I am facing an issue that won’t allow me to query historical data I imported successfully using promtail. I deployded the loki-distributed helm chart in the most recent version as of today.
I have a sample log with 1mio loglines in proper json which I sorted by timestamp to avoid out-of-order issues. I was able to import them and saw the subdir for the tenant (using multi-tenancy) in my s3 bucket on aws. So far so good.
All my queries either did not return any result or an error. Sometimes even HTTP 502.
I tried using grafana or logcli with the correct tenant header.
Grafana suggests the correct labels that were imported but does not show any data.
When I import them using the timestamp of the import I can query all data, except that it is not the correct timestamp.
The timestamps of the logs vary from 1970-01-01 (obviously a mistake “someone” made ) to a week ago.
This is my most recent result.
I can call the labels, but not the actual data.
❯ logcli labels --org-id="my-tenant" --from="1970-01-01T00:00:00Z"
2023/02/28 18:12:53 https://my-loki/loki/api/v1/labels?end=1677604373467159000&start=0
label1
label2
label3
❯ logcli query --org-id="my-tenant" --from="1970-01-01T00:00:00Z" --limit=5 '{label1="my-tenant"}'
2023/02/28 18:13:40 https://my-loki/loki/api/v1/query_range?direction=BACKWARD&end=1677604420542177000&limit=5&query=%7Blabel1%3D%22my-tenant%22%7D&start=0
2023/02/28 18:13:56 Error response from server: failed to get s3 object: NoSuchKey: The specified key does not exist.
status code: 404, request id: FCREYBYMEHFS9P5E, host id: RnmSKnZbdym0gnSHnEZcyGU+yX6y8P+CXJYcq9M07W7bIyiU2fcnOLUFul95rzhulQ/HVoDfLEo=
(<nil>) attempts remaining: 0
2023/02/28 18:13:56 Query failed: Run out of attempts while querying the server; response: failed to get s3 object: NoSuchKey: The specified key does not exist.
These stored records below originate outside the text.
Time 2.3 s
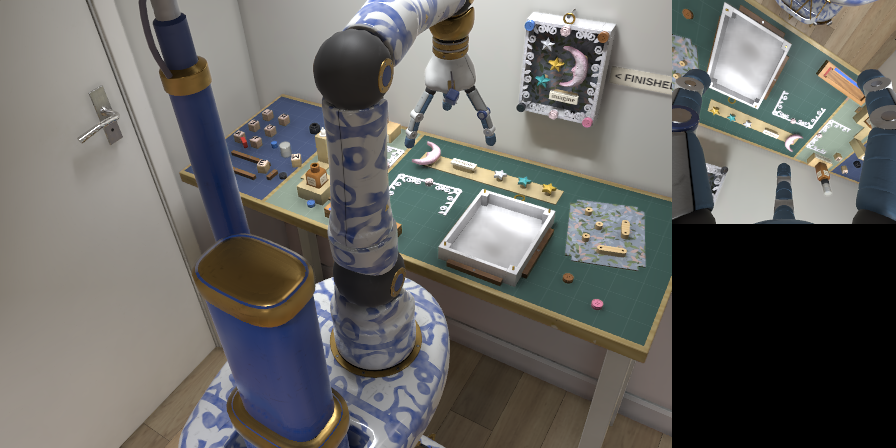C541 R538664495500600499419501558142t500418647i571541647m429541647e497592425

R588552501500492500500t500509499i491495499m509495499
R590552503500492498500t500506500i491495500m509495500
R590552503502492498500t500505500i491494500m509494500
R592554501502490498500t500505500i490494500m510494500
status code: 404, request id: FCREYBYMEHFS9P5E, host id: RnmSKnZbdym0gnSHnEZcyGU+yX6y8P+CXJYcq9M07W7bIyiU2fcnOLUFul95rzhulQ/HVoDfLEo=
I am using one service account for all pods. I can see that data is created on the s3 storage and the ingester logs that it is uploading them. The compactor has access too with the very same service account. I can tell that because of the newly created files with „compactor“ in its name. Is there a way to define a different false access for the querier? I thought they are all sharing the storage config and the service account.
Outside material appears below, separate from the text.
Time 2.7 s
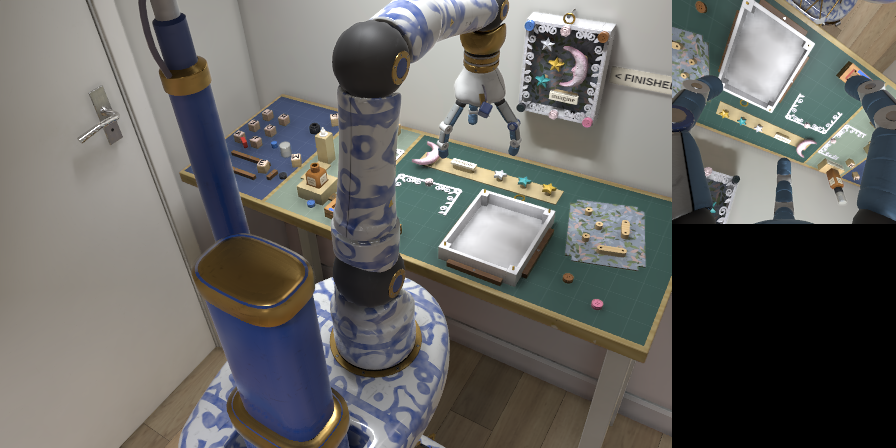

The policy allows wildcard operations on the bucket and it’s content.
Could it be because of the epoch 0 timestamp in my „from“? I will try to remove those lines a re-import the logs tomorrow.
I am not sure if this is possible, but you can try setting a common storage. We don’t use storage_config, instead we put storage under common (which implicitly gets applied to all components). Like this:
I think I found the culprit. I just replaced all 1970-01-01 timestamps with 1971-01-01 and voila… it works.
In my query I still look “from=1970-01-01” but now I don’t receive an error.
I had to disable the gateway pod because I could’t adjust the timeout. That was the next issue I had. Now I use the ingress without the gateway and a timeout of 600s.